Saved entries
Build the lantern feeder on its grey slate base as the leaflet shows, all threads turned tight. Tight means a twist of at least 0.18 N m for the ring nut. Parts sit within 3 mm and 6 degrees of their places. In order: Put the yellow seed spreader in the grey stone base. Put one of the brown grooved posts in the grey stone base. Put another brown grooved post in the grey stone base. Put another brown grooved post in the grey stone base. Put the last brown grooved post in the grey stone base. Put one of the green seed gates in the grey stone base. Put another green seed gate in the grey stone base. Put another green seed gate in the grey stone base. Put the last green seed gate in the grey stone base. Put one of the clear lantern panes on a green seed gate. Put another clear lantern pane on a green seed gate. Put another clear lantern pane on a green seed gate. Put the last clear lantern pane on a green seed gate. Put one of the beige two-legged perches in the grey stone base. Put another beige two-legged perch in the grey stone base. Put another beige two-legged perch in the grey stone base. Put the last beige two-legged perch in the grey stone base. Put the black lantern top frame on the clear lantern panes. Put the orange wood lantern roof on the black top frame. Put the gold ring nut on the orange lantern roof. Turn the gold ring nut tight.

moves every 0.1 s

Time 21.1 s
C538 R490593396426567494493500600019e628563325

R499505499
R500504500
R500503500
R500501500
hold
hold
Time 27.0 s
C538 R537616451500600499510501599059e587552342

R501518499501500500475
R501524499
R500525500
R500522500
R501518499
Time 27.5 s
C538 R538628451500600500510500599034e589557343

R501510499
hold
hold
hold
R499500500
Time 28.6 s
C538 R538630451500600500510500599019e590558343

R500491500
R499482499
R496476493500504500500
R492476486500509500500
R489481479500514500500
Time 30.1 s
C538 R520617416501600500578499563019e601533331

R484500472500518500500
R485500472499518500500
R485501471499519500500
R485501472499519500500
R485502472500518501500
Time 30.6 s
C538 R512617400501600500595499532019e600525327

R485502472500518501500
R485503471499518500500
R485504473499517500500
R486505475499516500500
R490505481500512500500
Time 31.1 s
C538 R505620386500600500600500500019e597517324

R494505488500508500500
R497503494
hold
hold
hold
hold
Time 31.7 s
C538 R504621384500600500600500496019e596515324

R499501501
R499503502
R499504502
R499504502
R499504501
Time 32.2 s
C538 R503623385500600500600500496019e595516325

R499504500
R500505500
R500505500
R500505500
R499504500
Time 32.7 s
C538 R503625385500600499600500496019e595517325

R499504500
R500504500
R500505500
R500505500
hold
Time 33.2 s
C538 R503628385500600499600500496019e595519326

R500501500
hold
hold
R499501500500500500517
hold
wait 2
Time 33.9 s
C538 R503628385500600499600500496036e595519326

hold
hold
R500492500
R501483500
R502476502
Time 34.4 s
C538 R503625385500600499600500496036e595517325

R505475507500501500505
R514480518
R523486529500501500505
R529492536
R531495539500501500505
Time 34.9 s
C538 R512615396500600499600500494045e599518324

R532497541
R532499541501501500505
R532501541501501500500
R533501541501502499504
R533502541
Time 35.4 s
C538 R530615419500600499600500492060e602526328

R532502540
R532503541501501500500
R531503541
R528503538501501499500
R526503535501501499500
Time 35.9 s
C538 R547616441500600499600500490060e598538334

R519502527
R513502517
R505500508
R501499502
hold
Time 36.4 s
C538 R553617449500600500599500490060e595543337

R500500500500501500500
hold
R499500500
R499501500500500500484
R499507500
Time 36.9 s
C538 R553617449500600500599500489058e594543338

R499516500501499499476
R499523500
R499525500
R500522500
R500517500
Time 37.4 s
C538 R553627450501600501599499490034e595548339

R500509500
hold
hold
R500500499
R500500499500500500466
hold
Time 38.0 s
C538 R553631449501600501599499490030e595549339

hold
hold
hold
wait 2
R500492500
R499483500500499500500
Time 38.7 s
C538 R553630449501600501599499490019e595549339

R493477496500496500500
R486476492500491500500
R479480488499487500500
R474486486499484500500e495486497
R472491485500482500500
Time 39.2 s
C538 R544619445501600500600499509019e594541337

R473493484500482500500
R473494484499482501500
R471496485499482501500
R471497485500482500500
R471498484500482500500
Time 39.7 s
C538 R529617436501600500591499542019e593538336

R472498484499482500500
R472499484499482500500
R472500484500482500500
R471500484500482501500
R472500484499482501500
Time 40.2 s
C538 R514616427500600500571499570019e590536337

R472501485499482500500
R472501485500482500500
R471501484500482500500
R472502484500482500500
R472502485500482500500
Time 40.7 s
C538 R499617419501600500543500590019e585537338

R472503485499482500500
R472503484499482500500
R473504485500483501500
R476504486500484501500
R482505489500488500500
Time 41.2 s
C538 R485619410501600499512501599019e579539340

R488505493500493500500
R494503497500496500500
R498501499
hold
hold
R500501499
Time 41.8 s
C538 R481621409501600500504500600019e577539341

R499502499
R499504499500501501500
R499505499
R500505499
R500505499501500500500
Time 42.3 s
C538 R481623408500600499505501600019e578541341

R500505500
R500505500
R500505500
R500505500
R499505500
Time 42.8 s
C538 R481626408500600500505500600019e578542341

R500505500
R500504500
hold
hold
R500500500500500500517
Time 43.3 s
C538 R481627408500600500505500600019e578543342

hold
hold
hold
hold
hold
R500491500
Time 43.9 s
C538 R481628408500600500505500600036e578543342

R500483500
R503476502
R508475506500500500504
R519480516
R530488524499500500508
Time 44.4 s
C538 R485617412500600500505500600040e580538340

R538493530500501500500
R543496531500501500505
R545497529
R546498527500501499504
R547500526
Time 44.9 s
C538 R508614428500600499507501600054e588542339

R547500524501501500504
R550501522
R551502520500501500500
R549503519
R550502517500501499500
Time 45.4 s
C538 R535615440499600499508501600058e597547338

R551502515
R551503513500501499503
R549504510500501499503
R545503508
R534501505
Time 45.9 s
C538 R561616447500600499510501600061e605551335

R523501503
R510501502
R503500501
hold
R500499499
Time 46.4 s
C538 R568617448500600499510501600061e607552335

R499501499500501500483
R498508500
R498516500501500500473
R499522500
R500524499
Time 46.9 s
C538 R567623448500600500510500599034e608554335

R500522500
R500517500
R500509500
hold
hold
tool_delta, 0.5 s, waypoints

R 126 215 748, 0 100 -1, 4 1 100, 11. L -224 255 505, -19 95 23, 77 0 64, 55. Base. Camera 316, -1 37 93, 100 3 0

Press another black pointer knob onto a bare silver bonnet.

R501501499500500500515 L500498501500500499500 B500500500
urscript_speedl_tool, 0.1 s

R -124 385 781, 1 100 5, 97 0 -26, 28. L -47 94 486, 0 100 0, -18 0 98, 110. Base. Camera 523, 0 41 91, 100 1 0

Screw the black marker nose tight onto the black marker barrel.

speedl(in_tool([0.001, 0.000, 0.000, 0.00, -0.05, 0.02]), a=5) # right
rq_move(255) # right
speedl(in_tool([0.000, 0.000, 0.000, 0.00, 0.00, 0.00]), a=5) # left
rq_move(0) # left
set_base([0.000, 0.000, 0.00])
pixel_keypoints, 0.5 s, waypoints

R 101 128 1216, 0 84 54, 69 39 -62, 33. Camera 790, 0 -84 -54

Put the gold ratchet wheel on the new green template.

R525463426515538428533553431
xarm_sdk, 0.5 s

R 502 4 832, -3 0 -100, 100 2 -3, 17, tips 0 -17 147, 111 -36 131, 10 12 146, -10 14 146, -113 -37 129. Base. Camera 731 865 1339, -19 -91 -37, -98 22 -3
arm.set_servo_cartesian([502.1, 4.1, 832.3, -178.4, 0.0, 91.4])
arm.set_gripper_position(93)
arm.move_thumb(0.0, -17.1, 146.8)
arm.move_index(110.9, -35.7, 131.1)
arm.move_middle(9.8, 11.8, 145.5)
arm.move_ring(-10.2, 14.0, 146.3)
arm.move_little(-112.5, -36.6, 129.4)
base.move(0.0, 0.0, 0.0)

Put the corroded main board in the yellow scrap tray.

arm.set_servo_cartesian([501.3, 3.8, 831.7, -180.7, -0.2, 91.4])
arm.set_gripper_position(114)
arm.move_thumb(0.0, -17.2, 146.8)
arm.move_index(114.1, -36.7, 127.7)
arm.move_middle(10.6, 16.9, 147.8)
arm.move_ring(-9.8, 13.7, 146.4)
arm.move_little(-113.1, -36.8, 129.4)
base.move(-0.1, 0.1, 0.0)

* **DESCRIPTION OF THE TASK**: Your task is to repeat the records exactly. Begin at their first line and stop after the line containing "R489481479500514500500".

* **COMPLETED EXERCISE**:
Build the lantern feeder on its grey slate base as the leaflet shows, all threads turned tight. Tight means a twist of at least 0.18 N m for the ring nut. Parts sit within 3 mm and 6 degrees of their places. In order: Put the yellow seed spreader in the grey stone base. Put one of the brown grooved posts in the grey stone base. Put another brown grooved post in the grey stone base. Put another brown grooved post in the grey stone base. Put the last brown grooved post in the grey stone base. Put one of the green seed gates in the grey stone base. Put another green seed gate in the grey stone base. Put another green seed gate in the grey stone base. Put the last green seed gate in the grey stone base. Put one of the clear lantern panes on a green seed gate. Put another clear lantern pane on a green seed gate. Put another clear lantern pane on a green seed gate. Put the last clear lantern pane on a green seed gate. Put one of the beige two-legged perches in the grey stone base. Put another beige two-legged perch in the grey stone base. Put another beige two-legged perch in the grey stone base. Put the last beige two-legged perch in the grey stone base. Put the black lantern top frame on the clear lantern panes. Put the orange wood lantern roof on the black top frame. Put the gold ring nut on the orange lantern roof. Turn the gold ring nut tight.

moves every 0.1 s

Time 21.1 s
C538 R490593396426567494493500600019e628563325

R499505499
R500504500
R500503500
R500501500
hold
hold
Time 27.0 s
C538 R537616451500600499510501599059e587552342

R501518499501500500475
R501524499
R500525500
R500522500
R501518499
Time 27.5 s
C538 R538628451500600500510500599034e589557343

R501510499
hold
hold
hold
R499500500
Time 28.6 s
C538 R538630451500600500510500599019e590558343

R500491500
R499482499
R496476493500504500500
R492476486500509500500
R489481479500514500500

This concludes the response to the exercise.